Studio album by Split Enz
- Released: April 1982
- Genre: New wave
- Length: 40:49
- Label: Mushroom
- Producers: Hugh Padgham; Split Enz;

Split Enz chronology
| Waiata (Corroboree) (1981) | Time and Tide (1982) | Enz of an Era (1982) |

Singles from Time and Tide
- "Dirty Creature" Released: March 1982; "Six Months in a Leaky Boat" Released: May 1982; "Never Ceases to Amaze Me" Released: September 1982;

= Time and Tide (Split Enz album) =

Time and Tide is the seventh studio album by the New Zealand new wave band Split Enz, released in April 1982. Recorded in Sydney starting the prior December, it topped the charts in New Zealand and Australia and won Best Australian Album at the Countdown Australian Music Awards. The album was re-released in a remastered edition in 2006, alongside the rest of the Split Enz catalogue.

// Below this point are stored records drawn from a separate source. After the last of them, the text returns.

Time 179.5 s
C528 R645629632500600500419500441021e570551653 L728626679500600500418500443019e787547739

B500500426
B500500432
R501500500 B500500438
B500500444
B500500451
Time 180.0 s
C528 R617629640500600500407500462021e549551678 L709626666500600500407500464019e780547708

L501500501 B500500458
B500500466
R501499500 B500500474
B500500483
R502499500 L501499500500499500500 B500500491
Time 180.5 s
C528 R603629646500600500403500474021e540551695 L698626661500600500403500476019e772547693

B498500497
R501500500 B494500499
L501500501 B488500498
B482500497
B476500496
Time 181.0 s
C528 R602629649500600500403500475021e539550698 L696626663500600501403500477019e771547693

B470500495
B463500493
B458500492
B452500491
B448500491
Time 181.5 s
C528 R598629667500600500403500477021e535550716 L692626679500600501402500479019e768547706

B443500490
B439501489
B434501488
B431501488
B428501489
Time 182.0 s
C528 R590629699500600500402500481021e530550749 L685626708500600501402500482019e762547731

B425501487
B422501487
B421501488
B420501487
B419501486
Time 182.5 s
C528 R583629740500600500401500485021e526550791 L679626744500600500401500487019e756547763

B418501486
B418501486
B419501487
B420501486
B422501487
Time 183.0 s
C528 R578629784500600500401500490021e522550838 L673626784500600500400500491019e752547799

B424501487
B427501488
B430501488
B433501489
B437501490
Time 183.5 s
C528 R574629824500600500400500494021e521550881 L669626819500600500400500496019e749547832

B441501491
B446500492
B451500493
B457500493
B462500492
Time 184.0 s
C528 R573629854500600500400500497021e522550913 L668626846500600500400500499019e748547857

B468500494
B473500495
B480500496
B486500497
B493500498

Of the ten albums in the remaster series, Time and Tide was one of four not to include any bonus tracks, the others being Second Thoughts, The Beginning of the Enz and Conflicting Emotions.

Professional ratings
Review scores
| Source | Rating |
| AllMusic | Star Half star |

==Track listing==

Side one
| No. | Title | Writer(s) | Length |
|---|---|---|---|
| 1. | "Dirty Creature" | Neil Finn; Tim Finn; Nigel Griggs; | 3:58 |
| 2. | "Giant Heartbeat" | N. Finn; Griggs; | 3:52 |
| 3. | "Hello Sandy Allen" | N. Finn | 3:47 |
| 4. | "Never Ceases to Amaze Me" | T. Finn | 3:06 |
| 5. | "Lost for Words" | N. Finn; T. Finn; Griggs; | 2:57 |
| 6. | "Small World" | T. Finn | 3:31 |
| Total length: |  |  | 21:11 |

Side two
| No. | Title | Writer(s) | Length |
|---|---|---|---|
| 7. | "Take a Walk" | N. Finn | 3:29 |
| 8. | "Pioneer" (instrumental) | Eddie Rayner | 1:29 |
| 9. | "Six Months in a Leaky Boat" | T. Finn; Split Enz; | 4:14 |
| 10. | "Haul Away" | T. Finn | 2:25 |
| 11. | "Log Cabin Fever" | N. Finn | 4:31 |
| 12. | "Make Sense of It" | N. Finn; T. Finn; Griggs; Rayner; Noel Crombie; | 3:30 |
| Total length: |  |  | 19:38 40:49 |

== Personnel ==
Personnel as listed in the album's liner notes are:

====Split Enz====
- Tim Finn – vocals, piano
- Neil Finn – vocals, guitar
- Noel Crombie – drums, percussion, cover photography
- Nigel Griggs – bass guitar
- Eddie Rayner – keyboards, percussion

====Production====
- Hugh Padgham — engineer, producer
- David Price — assistant engineer
- Ian Cooper, Howard Grey — mastering engineers
- Jeff Ayeroff — art director

==Charts==

===Weekly charts===

Weekly chart performance for Time and Tide
| Chart (1982) | Peak position |
|---|---|
| Australian Albums (Kent Music Report) | 1 |
| Canadian Albums (RPM) | 4 |
| New Zealand Albums (RMNZ) | 1 |
| UK Albums (OCC) | 71 |
| US Top LPs & Tape (Billboard) | 58 |

===Year-end charts===

Year-end chart performance for Time and Tide
| Chart (1982) | Position |
|---|---|
| Australian Albums (Kent Music Report) | 8 |
| Canadian Albums (RPM) | 38 |
| New Zealand Albums (RIANZ) | 3 |

==Certifications and sales==

Certifications and sales for Time and Tide
| Region | Certification | Certified units/sales |
| Australia (ARIA) | 2× Platinum | 140,000^{^} |
| Canada (Music Canada) | Platinum | 100,000^{^} |
| New Zealand (RMNZ) | 2× Platinum | 30,000^{^} |
^{^} Shipments figures based on certification alone.